With funding from the Community Foundation for Brevard, Guisbert and his team are now looking for a chemical compound to create a non-toxic drug that will target SF3B1 to inhibit HSF1. “We’ve made a cell-based assay based on our new discovery, and we’ve already started screening some chemical libraries with the goal of moving it far enough to recruit a pharmaceutical company to carry the ball to the next stages,” Guisbert says. “It’s pretty new. It’s pretty exciting, and the data are pretty compelling for not only (treating) breast cancer but maybe other cancers as well.”
For about 50 years, mammograms have remained the gold standard in breast cancer screening. Now researchers at the University of Central Florida are working on a liquid biopsy technique that could help doctors to better monitor patients for evidence of recurrent breast cancer via a simple blood test.

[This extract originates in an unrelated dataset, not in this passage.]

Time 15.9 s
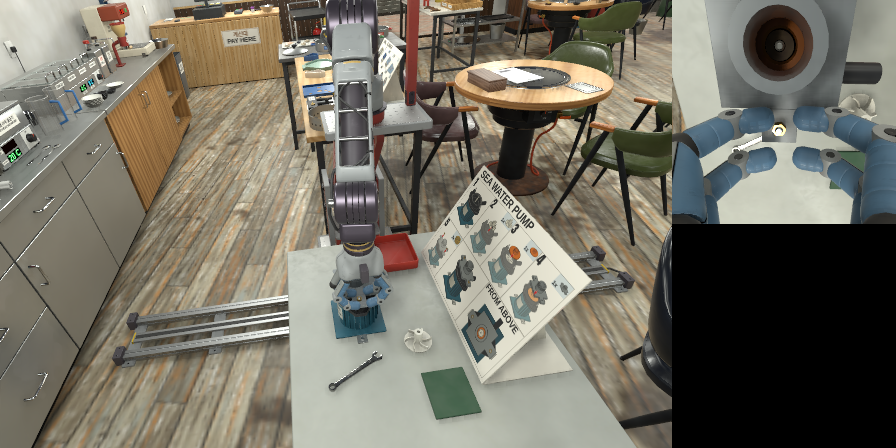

“Right now, the only thing we have to assess tumor cells in the blood is counting,” says Annette Khaled, head of the cancer research division at University of Central Florida’s College of Medicine — but that method is often imprecise and doesn’t always indicate how aggressive the cancer is. A new technique developed by Khaled’s research lab measures blood levels of a protein complex called chaperonin to provide a clearer picture of metastatic disease. Normal cellular levels of chaperonin are “very low, almost undetectable,” says Khaled, so their presence is a useful “distinguishing marker” of worsening cancer.
The novel test has shown early success. Khaled says her team is working with local hospitals to verify their research through a larger trial — but she believes it could revolutionize the continuing care of breast cancer survivors.
“Imagine a woman who can go a couple of times a year to her doctor and just get some blood drawn. They can monitor her blood for these circulating tumor cells, and if they find them, they can say, ‘Oh, we’ve got to do something; there’s something happening here,’ ” Khaled says. “She may not have any cancer for 20 years. She just does this as part of her routine care and hopefully for most of them, they’ll never have a cancer recurrence, but at least we have a way to monitor it.”